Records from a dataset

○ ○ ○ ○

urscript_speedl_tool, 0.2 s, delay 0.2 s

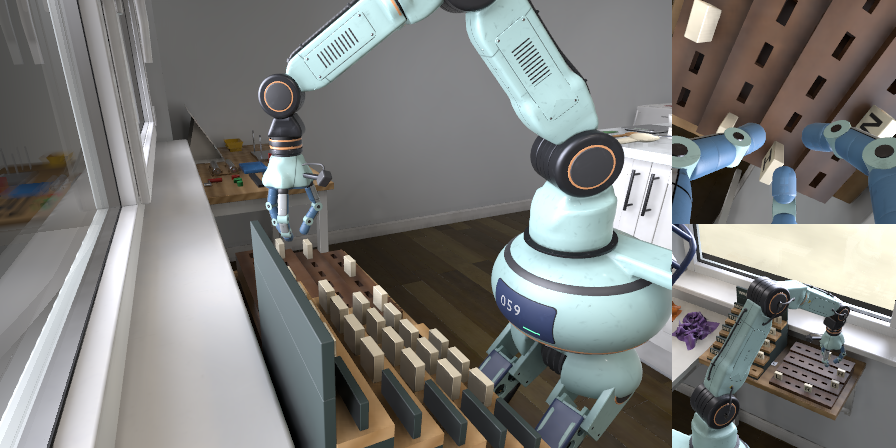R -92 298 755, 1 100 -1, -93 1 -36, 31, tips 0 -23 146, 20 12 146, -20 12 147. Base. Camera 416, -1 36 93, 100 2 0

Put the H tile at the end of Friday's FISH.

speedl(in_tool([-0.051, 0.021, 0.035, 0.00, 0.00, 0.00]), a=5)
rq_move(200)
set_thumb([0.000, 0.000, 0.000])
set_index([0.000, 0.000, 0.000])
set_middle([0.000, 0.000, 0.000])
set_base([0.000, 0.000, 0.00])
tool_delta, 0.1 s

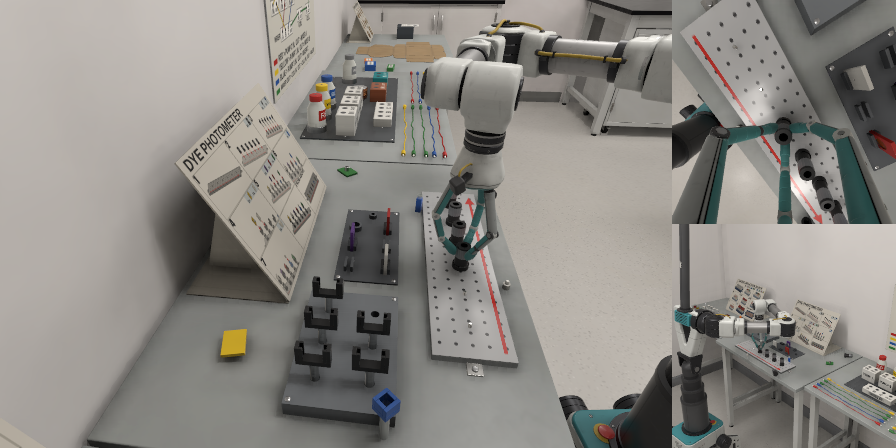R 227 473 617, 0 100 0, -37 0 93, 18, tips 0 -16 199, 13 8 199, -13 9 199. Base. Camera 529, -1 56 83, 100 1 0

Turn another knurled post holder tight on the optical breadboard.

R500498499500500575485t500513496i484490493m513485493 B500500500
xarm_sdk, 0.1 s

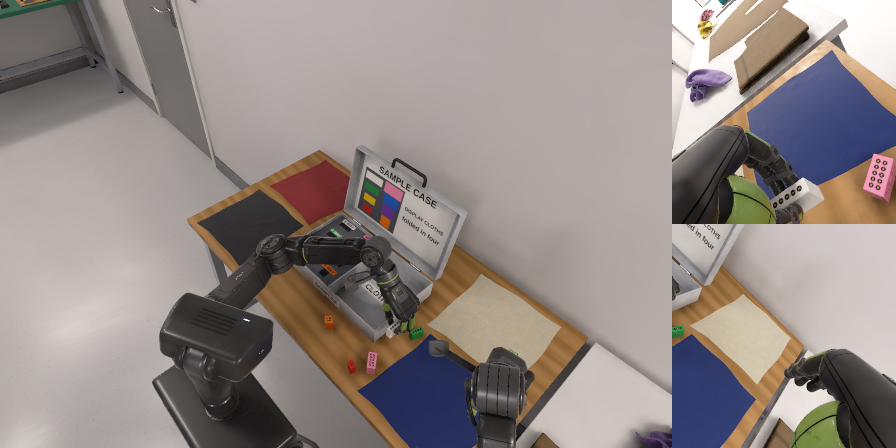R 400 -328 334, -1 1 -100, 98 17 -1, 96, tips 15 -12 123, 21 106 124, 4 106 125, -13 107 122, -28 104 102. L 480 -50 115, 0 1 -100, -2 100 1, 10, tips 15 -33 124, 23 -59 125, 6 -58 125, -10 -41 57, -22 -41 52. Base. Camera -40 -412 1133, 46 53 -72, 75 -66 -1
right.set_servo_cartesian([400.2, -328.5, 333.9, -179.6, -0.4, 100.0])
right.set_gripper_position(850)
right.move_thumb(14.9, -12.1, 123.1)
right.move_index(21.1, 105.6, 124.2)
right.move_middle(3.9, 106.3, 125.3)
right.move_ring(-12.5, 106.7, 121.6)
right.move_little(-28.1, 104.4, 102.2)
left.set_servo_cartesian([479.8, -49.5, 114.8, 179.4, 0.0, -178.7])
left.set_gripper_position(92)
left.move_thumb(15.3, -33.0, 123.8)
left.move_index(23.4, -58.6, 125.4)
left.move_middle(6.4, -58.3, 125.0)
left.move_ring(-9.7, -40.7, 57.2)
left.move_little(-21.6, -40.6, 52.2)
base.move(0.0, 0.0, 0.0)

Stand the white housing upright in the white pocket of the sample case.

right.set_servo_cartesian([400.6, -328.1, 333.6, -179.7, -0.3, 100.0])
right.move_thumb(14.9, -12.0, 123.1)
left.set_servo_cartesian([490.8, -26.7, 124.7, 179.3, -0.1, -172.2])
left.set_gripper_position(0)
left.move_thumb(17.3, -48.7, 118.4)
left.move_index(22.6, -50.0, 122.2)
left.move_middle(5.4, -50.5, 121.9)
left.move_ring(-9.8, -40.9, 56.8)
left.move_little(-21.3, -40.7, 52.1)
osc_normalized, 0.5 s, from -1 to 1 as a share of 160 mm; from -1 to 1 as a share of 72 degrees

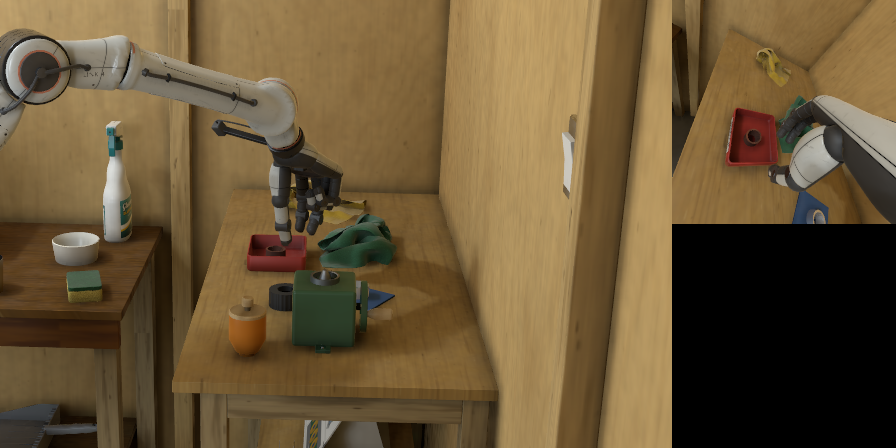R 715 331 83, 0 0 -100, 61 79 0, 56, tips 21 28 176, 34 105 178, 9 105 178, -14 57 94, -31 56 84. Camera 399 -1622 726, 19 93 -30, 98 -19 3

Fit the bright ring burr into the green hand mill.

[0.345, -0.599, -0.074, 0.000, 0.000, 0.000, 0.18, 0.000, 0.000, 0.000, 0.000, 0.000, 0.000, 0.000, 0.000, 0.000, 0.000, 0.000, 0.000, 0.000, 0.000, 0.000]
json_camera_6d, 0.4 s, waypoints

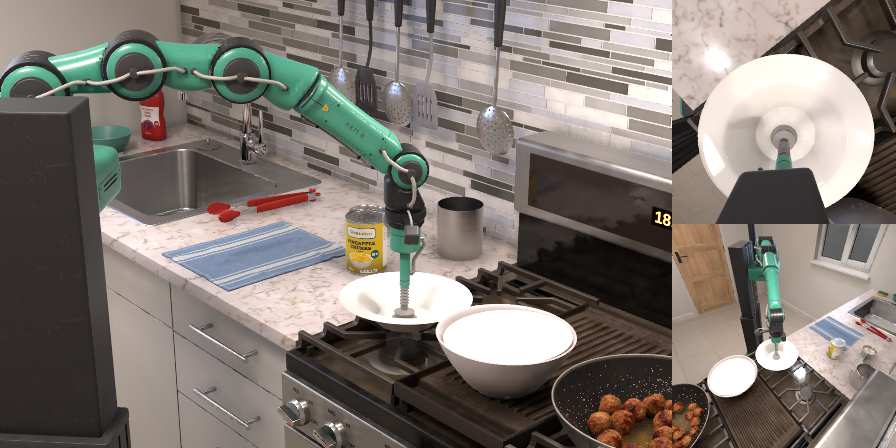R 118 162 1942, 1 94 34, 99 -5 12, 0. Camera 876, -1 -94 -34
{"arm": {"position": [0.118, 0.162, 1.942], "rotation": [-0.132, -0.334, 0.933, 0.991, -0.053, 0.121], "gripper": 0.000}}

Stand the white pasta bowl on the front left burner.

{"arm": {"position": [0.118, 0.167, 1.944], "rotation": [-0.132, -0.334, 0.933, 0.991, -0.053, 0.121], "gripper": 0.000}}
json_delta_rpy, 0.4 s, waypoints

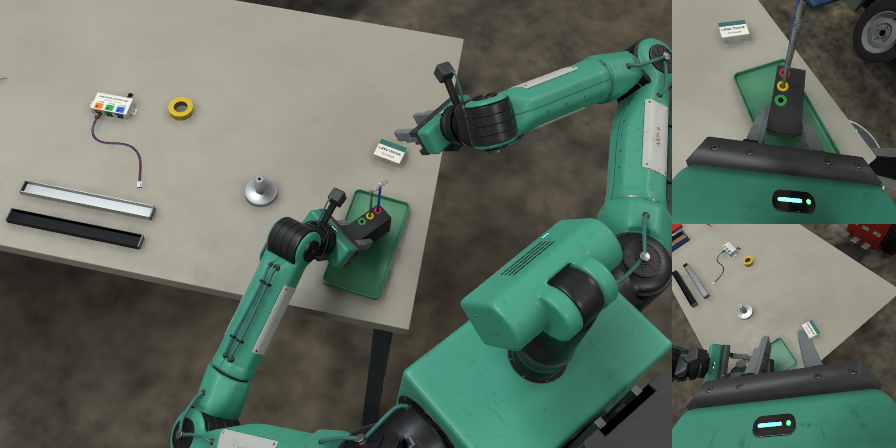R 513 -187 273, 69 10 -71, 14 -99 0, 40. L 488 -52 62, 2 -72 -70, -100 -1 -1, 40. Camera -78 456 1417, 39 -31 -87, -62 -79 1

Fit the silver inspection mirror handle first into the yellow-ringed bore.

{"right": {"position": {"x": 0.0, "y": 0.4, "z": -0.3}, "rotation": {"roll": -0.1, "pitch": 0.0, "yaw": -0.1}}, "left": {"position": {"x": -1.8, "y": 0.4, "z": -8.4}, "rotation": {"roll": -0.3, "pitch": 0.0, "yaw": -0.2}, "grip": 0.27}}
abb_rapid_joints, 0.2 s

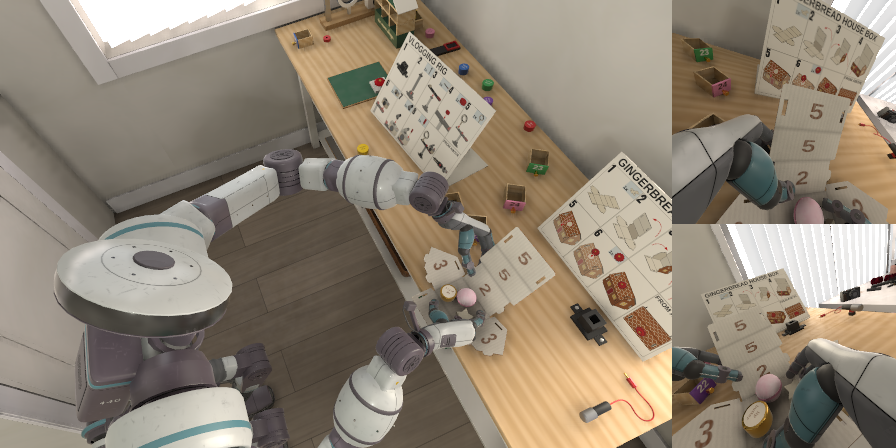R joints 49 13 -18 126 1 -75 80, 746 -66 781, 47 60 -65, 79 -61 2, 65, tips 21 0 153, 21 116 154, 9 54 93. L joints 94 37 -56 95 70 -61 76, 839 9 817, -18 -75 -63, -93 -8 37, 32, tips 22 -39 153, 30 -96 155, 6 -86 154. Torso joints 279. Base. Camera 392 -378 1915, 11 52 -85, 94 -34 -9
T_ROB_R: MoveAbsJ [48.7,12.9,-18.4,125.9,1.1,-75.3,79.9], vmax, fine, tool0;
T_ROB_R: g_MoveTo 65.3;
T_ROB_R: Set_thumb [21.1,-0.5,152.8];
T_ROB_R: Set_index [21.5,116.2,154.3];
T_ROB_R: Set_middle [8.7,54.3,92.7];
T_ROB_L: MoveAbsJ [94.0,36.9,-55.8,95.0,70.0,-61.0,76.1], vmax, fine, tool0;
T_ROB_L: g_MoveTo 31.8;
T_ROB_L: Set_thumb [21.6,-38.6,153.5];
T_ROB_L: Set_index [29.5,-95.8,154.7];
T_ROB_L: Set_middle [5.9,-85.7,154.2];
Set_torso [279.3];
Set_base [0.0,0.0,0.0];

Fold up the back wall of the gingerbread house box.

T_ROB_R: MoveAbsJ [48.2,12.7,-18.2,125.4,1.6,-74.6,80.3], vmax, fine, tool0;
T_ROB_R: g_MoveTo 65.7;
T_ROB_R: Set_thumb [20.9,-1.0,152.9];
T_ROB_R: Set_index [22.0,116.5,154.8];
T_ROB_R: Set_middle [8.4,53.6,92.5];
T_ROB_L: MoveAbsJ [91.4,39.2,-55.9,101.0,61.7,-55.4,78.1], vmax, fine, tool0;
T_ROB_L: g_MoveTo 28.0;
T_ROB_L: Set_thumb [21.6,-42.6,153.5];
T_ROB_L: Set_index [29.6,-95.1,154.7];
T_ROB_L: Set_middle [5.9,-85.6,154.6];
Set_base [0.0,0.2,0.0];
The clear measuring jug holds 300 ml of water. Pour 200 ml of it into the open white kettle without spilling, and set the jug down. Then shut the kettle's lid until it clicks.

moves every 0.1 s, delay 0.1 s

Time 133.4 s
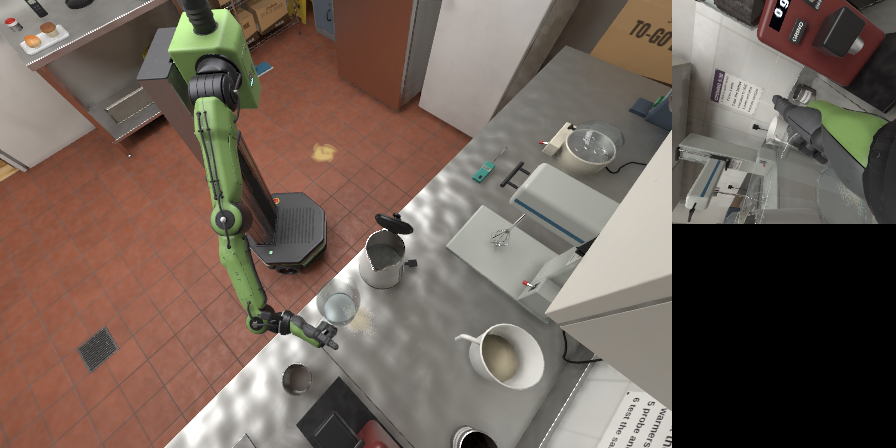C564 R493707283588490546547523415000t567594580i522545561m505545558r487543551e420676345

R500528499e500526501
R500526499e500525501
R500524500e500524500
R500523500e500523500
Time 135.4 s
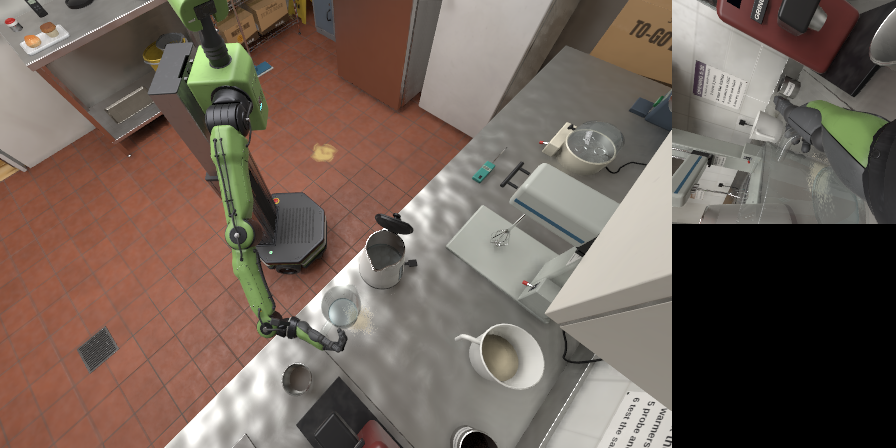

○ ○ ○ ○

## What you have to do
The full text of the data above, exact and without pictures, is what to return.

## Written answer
urscript_speedl_tool, 0.2 s, delay 0.2 s

R -92 298 755, 1 100 -1, -93 1 -36, 31, tips 0 -23 146, 20 12 146, -20 12 147. Base. Camera 416, -1 36 93, 100 2 0

Put the H tile at the end of Friday's FISH.

speedl(in_tool([-0.051, 0.021, 0.035, 0.00, 0.00, 0.00]), a=5)
rq_move(200)
set_thumb([0.000, 0.000, 0.000])
set_index([0.000, 0.000, 0.000])
set_middle([0.000, 0.000, 0.000])
set_base([0.000, 0.000, 0.00])
tool_delta, 0.1 s

R 227 473 617, 0 100 0, -37 0 93, 18, tips 0 -16 199, 13 8 199, -13 9 199. Base. Camera 529, -1 56 83, 100 1 0

Turn another knurled post holder tight on the optical breadboard.

R500498499500500575485t500513496i484490493m513485493 B500500500
xarm_sdk, 0.1 s

R 400 -328 334, -1 1 -100, 98 17 -1, 96, tips 15 -12 123, 21 106 124, 4 106 125, -13 107 122, -28 104 102. L 480 -50 115, 0 1 -100, -2 100 1, 10, tips 15 -33 124, 23 -59 125, 6 -58 125, -10 -41 57, -22 -41 52. Base. Camera -40 -412 1133, 46 53 -72, 75 -66 -1
right.set_servo_cartesian([400.2, -328.5, 333.9, -179.6, -0.4, 100.0])
right.set_gripper_position(850)
right.move_thumb(14.9, -12.1, 123.1)
right.move_index(21.1, 105.6, 124.2)
right.move_middle(3.9, 106.3, 125.3)
right.move_ring(-12.5, 106.7, 121.6)
right.move_little(-28.1, 104.4, 102.2)
left.set_servo_cartesian([479.8, -49.5, 114.8, 179.4, 0.0, -178.7])
left.set_gripper_position(92)
left.move_thumb(15.3, -33.0, 123.8)
left.move_index(23.4, -58.6, 125.4)
left.move_middle(6.4, -58.3, 125.0)
left.move_ring(-9.7, -40.7, 57.2)
left.move_little(-21.6, -40.6, 52.2)
base.move(0.0, 0.0, 0.0)

Stand the white housing upright in the white pocket of the sample case.

right.set_servo_cartesian([400.6, -328.1, 333.6, -179.7, -0.3, 100.0])
right.move_thumb(14.9, -12.0, 123.1)
left.set_servo_cartesian([490.8, -26.7, 124.7, 179.3, -0.1, -172.2])
left.set_gripper_position(0)
left.move_thumb(17.3, -48.7, 118.4)
left.move_index(22.6, -50.0, 122.2)
left.move_middle(5.4, -50.5, 121.9)
left.move_ring(-9.8, -40.9, 56.8)
left.move_little(-21.3, -40.7, 52.1)
osc_normalized, 0.5 s, from -1 to 1 as a share of 160 mm; from -1 to 1 as a share of 72 degrees

R 715 331 83, 0 0 -100, 61 79 0, 56, tips 21 28 176, 34 105 178, 9 105 178, -14 57 94, -31 56 84. Camera 399 -1622 726, 19 93 -30, 98 -19 3

Fit the bright ring burr into the green hand mill.

[0.345, -0.599, -0.074, 0.000, 0.000, 0.000, 0.18, 0.000, 0.000, 0.000, 0.000, 0.000, 0.000, 0.000, 0.000, 0.000, 0.000, 0.000, 0.000, 0.000, 0.000, 0.000]
json_camera_6d, 0.4 s, waypoints

R 118 162 1942, 1 94 34, 99 -5 12, 0. Camera 876, -1 -94 -34
{"arm": {"position": [0.118, 0.162, 1.942], "rotation": [-0.132, -0.334, 0.933, 0.991, -0.053, 0.121], "gripper": 0.000}}

Stand the white pasta bowl on the front left burner.

{"arm": {"position": [0.118, 0.167, 1.944], "rotation": [-0.132, -0.334, 0.933, 0.991, -0.053, 0.121], "gripper": 0.000}}
json_delta_rpy, 0.4 s, waypoints

R 513 -187 273, 69 10 -71, 14 -99 0, 40. L 488 -52 62, 2 -72 -70, -100 -1 -1, 40. Camera -78 456 1417, 39 -31 -87, -62 -79 1

Fit the silver inspection mirror handle first into the yellow-ringed bore.

{"right": {"position": {"x": 0.0, "y": 0.4, "z": -0.3}, "rotation": {"roll": -0.1, "pitch": 0.0, "yaw": -0.1}}, "left": {"position": {"x": -1.8, "y": 0.4, "z": -8.4}, "rotation": {"roll": -0.3, "pitch": 0.0, "yaw": -0.2}, "grip": 0.27}}
abb_rapid_joints, 0.2 s

R joints 49 13 -18 126 1 -75 80, 746 -66 781, 47 60 -65, 79 -61 2, 65, tips 21 0 153, 21 116 154, 9 54 93. L joints 94 37 -56 95 70 -61 76, 839 9 817, -18 -75 -63, -93 -8 37, 32, tips 22 -39 153, 30 -96 155, 6 -86 154. Torso joints 279. Base. Camera 392 -378 1915, 11 52 -85, 94 -34 -9
T_ROB_R: MoveAbsJ [48.7,12.9,-18.4,125.9,1.1,-75.3,79.9], vmax, fine, tool0;
T_ROB_R: g_MoveTo 65.3;
T_ROB_R: Set_thumb [21.1,-0.5,152.8];
T_ROB_R: Set_index [21.5,116.2,154.3];
T_ROB_R: Set_middle [8.7,54.3,92.7];
T_ROB_L: MoveAbsJ [94.0,36.9,-55.8,95.0,70.0,-61.0,76.1], vmax, fine, tool0;
T_ROB_L: g_MoveTo 31.8;
T_ROB_L: Set_thumb [21.6,-38.6,153.5];
T_ROB_L: Set_index [29.5,-95.8,154.7];
T_ROB_L: Set_middle [5.9,-85.7,154.2];
Set_torso [279.3];
Set_base [0.0,0.0,0.0];

Fold up the back wall of the gingerbread house box.

T_ROB_R: MoveAbsJ [48.2,12.7,-18.2,125.4,1.6,-74.6,80.3], vmax, fine, tool0;
T_ROB_R: g_MoveTo 65.7;
T_ROB_R: Set_thumb [20.9,-1.0,152.9];
T_ROB_R: Set_index [22.0,116.5,154.8];
T_ROB_R: Set_middle [8.4,53.6,92.5];
T_ROB_L: MoveAbsJ [91.4,39.2,-55.9,101.0,61.7,-55.4,78.1], vmax, fine, tool0;
T_ROB_L: g_MoveTo 28.0;
T_ROB_L: Set_thumb [21.6,-42.6,153.5];
T_ROB_L: Set_index [29.6,-95.1,154.7];
T_ROB_L: Set_middle [5.9,-85.6,154.6];
Set_base [0.0,0.2,0.0];
The clear measuring jug holds 300 ml of water. Pour 200 ml of it into the open white kettle without spilling, and set the jug down. Then shut the kettle's lid until it clicks.

moves every 0.1 s, delay 0.1 s

Time 133.4 s
C564 R493707283588490546547523415000t567594580i522545561m505545558r487543551e420676345

R500528499e500526501
R500526499e500525501
R500524500e500524500
R500523500e500523500
Time 135.4 s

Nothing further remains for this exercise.